Belarusian actress, singer and the lead vocalist born 1980

Anna Sergeyevna Khitrik (Ганна Сяргееўна Хітрык; born June 25, 1980) is a Belarusian actress, singer and the lead vocalist of the bands DetiDetey and S°unduk.

== Early life and education ==
Anna Khitrik pursued her passion for the performing arts at the Belarusian State Academy of Arts, specializing in puppet theater acting. During her third year, she was invited by director Alexander Gartsuyev to perform in the play "My Brother, Syaman…" at the Yanka Kupala National Academic Theatre.
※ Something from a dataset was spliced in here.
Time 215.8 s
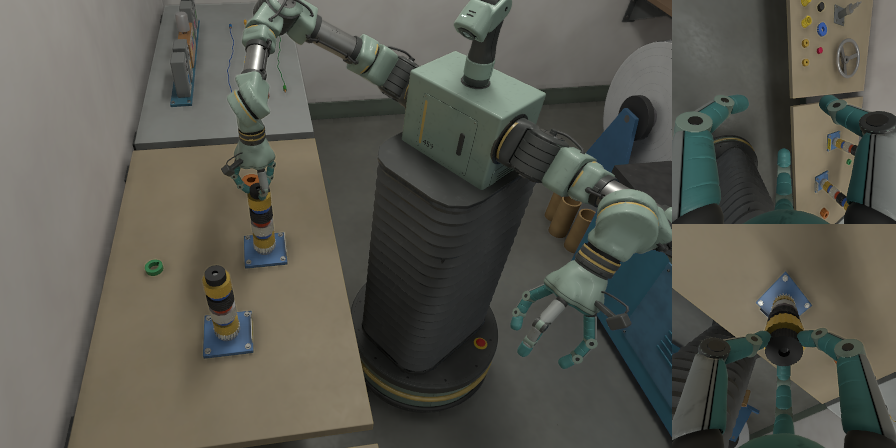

After graduating in 2001, she joined the theater's troupe and also collaborated with the Belarusian State Youth Theatre. Additionally, Khitrik taught at a theater-focused school, nurturing young talents.

== Career ==

=== Theater ===
After graduating in 2001, Khitrik joined the Yanka Kupala National Academic Theatre, where she participated in various productions. She also collaborated with the Belarusian State Youth Theatre and was involved in theater education.

=== Music ===
In 2005, Khitrik co-founded the band DetiDetey along with fellow actors from Minsk theaters. The group was known for incorporating theatrical elements into their music and released three albums:

- Konverty dlya snov (2007)
- OtLichno (2008)
- Rukh (2010)

Following the band's hiatus in 2010, she initiated a new project, S°unduk, which continued exploring diverse musical styles. The band released several albums, including:

- Tom pervyy (2011)
- Tom vtoroy (2013)
- Nashe Vremya (Tom tretiy) (2013)

=== Television ===
Khitrik worked as a puppeteer on the children's television program Kalykhanka until 2009. In 2010, she participated in the musical project "U neskladovaye."

=== Film ===
Khitrik has appeared in both Belarusian and Russian films and television productions, including:

- Lika, or Demob Story (2004) as Lika
- Sniper: Weapon of Retaliation (2009) as Berta
- Once Upon a Time in Barakhlyandiya (2010) as Princess Bulvineya
- White Wolves (2012) (Episode 10)
- The Queen of Beauty (2015)

== Awards and recognition ==

- At the VI Moscow International Television and Theater Festival "Living Fairy Tale," Khitrik was awarded in the category "For Talented Performance of a Female Role" for her role in the musical "Africa."
- At the VII International Television and Theater Festival "This Victory Day…" in Moscow (2005), she received the prize "For Performance of a Female Role" for her portrayal of Julia in the play "Ballad of Love."

== Personal life ==
In 2017, Khitrik emigrated to Israel. In November 2018, she publicly shared her diagnosis of stage 3 breast cancer, expressing optimism about her treatment and recovery.